MK “dengan Pede-nya” menyatakan “permohonan a quo telah jelas maka dengan mendasarkan pada Pasal 54 UU MK, Mahkamah berpendapat tidak terdapat urgensi maupun kebutuhan untuk mendengar keterangan pihak-pihak sebagaimana disebut dalam Pasal 54 UU MK dimaksud.”
“Dengan demikian, perkara ini jelas terkesan terlalu bernafsu untuk cepat-cepat diputus, tanpa mendengar keterangan berbagai pihak dan tanpa pertimbangan yang matang, holistik, objektif, dan berbobot,” tukas Aprillia.
PSHK FH UII menilai, pendirian yang dibangun MK ini memberikan preseden buruk dan noktah hitam dalam perjuangan konstitusional, bahwa sebagai lembaga anak kandung reformasi yang seharusnya melestarikan demokrasi dan menjunjung tinggi konstitusi justru tidak mengindahkan prinsip demokrasi dan batasan kewenangan sebagai ruh dari konstitusi.
Hal ini rentan sebagai titik balik bagi rakyat untuk mulai menafikan penghormatan yang layak terhadap MK ke depannya.
PSHK FH UII berpendapat, pemberian legitimasi perubahan syarat calon presiden/wakil presiden melalui Putusan Nomor 90/PUU-XXI/2023 yang jelas-jelas mengabaikan logika hukum yang telah dibangun oleh MK sendiri melalui putusan-putusan terdahulu, dengan demikian tidak berlebihan memunculkan pendapat akademis bahwa telah terjadi legalisme otokratis, bahwa hukum digunakan sebagai alat untuk melegitimasi perbuatan/kepentingan para otokrat.
PSHK FH UII kemudian merekomendasikan Penyelenggara Negara (legislatif, eksekutif dan yudikatif) semestinya tetap tunduk pada konstitusi dan tidak menjadikan hukum sebagai alat untuk memuluskan/menguntungkan segelintir orang.

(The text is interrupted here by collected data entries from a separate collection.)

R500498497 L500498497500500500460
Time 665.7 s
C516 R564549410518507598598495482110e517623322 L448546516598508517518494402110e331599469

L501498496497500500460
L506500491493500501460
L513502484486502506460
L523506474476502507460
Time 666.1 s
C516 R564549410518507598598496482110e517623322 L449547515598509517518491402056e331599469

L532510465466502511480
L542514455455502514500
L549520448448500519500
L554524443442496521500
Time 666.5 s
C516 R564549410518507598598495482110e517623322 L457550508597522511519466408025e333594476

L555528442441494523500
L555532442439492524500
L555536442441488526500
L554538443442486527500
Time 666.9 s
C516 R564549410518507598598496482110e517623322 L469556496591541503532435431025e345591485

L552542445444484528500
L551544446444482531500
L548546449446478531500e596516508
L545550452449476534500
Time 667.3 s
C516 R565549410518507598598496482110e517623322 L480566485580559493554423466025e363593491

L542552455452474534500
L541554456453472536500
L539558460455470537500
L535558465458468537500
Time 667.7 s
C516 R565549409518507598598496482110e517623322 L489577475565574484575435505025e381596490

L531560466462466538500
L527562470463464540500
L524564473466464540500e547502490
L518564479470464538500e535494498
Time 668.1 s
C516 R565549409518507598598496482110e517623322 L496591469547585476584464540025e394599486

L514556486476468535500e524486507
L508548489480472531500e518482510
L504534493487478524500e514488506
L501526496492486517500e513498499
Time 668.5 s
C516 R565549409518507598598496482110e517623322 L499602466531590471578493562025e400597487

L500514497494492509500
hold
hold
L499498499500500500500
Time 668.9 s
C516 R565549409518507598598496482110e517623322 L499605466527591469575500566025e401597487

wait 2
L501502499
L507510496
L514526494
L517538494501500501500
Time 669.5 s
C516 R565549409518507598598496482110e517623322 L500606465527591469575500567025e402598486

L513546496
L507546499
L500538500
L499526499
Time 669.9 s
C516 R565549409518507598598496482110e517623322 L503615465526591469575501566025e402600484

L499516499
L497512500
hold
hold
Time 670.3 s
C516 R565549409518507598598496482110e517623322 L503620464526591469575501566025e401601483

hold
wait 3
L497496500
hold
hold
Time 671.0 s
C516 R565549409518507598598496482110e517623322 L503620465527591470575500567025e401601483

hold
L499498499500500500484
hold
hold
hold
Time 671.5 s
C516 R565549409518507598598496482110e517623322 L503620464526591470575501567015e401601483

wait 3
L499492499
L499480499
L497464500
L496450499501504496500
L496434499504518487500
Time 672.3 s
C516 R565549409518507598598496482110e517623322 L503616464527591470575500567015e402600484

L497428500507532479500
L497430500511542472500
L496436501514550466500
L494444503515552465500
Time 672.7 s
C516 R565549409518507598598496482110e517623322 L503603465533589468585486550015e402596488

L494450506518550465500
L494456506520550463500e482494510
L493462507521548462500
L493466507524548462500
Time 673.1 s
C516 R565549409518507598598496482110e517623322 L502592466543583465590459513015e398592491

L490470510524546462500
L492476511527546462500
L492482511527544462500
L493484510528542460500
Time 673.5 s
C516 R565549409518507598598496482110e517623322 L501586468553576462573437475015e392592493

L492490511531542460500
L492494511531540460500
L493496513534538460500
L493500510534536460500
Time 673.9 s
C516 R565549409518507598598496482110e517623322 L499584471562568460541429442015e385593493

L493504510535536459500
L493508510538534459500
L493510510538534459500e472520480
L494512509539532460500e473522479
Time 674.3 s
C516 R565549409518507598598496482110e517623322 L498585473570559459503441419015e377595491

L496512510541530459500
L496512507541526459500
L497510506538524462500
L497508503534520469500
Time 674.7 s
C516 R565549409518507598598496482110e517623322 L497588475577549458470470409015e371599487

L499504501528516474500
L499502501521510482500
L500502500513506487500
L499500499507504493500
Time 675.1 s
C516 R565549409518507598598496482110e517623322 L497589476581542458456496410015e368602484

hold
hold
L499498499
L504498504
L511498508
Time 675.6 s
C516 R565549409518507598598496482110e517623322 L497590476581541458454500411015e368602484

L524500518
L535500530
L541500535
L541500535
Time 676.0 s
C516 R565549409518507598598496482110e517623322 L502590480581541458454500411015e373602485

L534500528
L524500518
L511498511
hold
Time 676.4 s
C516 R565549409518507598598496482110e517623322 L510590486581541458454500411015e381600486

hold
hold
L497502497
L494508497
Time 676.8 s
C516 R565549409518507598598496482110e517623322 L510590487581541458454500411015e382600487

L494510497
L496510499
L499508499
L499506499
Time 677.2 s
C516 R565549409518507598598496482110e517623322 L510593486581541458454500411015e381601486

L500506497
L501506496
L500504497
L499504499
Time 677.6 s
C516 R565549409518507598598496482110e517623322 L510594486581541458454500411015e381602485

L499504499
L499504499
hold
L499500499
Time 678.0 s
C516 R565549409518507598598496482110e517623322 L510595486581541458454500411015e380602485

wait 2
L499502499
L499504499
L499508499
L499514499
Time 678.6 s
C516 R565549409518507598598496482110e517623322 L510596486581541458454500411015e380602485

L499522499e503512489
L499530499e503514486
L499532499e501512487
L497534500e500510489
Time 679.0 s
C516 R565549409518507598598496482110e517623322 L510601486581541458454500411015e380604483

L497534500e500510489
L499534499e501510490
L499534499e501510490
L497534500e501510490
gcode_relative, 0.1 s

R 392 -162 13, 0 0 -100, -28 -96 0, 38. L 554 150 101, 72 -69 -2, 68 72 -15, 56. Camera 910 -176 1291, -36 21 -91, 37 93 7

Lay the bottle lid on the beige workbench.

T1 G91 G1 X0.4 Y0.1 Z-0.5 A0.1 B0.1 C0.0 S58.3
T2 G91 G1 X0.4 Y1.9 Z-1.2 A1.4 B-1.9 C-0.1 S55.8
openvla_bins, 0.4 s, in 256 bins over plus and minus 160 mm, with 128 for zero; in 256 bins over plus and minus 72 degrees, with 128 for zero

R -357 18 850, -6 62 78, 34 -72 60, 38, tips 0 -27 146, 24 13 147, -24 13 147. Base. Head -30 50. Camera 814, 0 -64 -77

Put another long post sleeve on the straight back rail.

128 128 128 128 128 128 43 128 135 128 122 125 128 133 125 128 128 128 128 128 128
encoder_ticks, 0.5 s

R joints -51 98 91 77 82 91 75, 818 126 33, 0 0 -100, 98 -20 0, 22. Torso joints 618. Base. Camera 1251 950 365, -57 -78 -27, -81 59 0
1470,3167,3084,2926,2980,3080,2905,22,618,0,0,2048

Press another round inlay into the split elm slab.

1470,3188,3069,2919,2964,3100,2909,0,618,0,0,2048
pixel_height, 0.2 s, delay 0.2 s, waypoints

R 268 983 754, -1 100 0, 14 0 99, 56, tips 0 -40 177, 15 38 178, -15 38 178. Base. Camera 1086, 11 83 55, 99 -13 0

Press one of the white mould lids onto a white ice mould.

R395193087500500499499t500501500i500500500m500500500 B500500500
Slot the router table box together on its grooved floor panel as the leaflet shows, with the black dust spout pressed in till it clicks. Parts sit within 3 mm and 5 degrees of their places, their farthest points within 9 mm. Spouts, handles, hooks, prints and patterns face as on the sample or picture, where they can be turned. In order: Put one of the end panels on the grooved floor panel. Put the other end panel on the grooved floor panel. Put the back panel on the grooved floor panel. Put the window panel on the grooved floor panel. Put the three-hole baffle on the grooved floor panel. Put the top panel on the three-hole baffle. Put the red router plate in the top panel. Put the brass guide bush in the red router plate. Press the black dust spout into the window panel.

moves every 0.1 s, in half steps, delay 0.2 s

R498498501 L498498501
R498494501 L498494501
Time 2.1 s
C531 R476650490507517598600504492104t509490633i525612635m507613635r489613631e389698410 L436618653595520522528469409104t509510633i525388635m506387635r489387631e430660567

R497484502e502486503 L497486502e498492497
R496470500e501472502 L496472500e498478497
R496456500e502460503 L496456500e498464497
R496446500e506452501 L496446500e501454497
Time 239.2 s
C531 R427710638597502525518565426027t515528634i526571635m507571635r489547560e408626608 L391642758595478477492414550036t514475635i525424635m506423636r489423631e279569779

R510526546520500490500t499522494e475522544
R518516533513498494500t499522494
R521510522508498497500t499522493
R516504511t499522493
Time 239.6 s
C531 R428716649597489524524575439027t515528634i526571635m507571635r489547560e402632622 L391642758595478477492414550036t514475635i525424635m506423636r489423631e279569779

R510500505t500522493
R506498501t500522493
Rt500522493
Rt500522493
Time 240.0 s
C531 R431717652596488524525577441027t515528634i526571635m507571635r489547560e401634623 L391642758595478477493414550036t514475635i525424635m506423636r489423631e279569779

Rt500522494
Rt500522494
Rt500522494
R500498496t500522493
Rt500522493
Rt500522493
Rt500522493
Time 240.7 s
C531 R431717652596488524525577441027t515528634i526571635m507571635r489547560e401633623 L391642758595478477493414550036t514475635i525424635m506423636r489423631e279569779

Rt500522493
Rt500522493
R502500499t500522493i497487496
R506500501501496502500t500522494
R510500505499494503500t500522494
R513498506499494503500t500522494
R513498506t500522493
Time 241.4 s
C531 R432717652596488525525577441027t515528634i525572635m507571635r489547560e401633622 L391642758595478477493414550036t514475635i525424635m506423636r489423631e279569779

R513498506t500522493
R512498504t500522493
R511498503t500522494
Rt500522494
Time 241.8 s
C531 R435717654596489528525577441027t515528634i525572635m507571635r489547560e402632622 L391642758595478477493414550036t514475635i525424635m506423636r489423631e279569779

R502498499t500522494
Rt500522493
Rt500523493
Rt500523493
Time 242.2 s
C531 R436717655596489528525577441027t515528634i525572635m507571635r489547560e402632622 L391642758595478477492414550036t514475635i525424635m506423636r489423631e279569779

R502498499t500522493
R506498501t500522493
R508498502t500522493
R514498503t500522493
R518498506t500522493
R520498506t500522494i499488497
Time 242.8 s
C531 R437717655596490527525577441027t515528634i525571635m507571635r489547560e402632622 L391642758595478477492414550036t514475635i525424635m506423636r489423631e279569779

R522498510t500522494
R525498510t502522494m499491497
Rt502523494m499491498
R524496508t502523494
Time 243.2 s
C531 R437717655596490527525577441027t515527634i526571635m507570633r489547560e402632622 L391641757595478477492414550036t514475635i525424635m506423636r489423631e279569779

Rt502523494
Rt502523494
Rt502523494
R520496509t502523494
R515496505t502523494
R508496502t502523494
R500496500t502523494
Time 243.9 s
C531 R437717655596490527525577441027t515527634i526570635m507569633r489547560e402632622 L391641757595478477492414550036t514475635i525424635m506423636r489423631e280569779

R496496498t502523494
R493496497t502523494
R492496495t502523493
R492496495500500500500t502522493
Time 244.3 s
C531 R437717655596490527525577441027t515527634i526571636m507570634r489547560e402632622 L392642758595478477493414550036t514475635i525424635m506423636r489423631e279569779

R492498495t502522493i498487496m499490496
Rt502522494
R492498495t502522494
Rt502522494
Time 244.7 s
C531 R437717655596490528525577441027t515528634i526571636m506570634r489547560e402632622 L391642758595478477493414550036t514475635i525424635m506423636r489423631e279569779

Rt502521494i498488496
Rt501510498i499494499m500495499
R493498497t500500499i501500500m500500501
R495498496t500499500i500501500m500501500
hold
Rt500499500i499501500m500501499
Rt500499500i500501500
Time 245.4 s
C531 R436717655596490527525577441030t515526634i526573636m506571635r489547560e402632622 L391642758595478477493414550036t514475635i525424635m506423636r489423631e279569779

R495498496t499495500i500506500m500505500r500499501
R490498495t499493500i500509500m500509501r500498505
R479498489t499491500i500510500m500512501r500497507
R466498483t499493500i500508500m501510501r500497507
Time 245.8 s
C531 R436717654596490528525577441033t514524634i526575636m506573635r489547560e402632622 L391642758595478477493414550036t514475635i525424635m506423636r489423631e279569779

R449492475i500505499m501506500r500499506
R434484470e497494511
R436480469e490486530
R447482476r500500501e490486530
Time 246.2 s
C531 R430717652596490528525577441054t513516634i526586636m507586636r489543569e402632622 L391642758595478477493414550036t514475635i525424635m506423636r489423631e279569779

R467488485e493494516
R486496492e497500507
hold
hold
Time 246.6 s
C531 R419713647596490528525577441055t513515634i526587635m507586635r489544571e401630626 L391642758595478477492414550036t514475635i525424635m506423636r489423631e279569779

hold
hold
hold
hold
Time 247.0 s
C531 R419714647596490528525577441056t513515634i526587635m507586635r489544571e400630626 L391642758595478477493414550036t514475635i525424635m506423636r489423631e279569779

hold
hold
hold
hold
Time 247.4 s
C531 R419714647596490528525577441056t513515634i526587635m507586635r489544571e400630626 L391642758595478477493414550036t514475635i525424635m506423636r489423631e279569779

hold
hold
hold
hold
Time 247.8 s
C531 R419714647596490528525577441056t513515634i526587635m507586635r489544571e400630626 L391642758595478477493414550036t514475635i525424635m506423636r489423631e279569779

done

“Hakim Konstitusi seyogyanya menjunjung tinggi nilai-nilai kenegarawanan dengan memperlihatkan sikap yang teguh dan konsisten terhadap penyelenggaraan negara yang konstitusional melalui putusan-putusan yang dibangun atas pertimbangan matang, holistik, objektif, berbobot, logis, dan berkeadilan,” kata Aprillia.
Akademisi dan masyarakat sipil harus tetap memberikan pengawalan dan counter public untuk menciptakan kewarasan dan kejernihan dalam berpikir, serta agar penyelenggaraan negara tetap sesuai dengan hukum dan keadilan.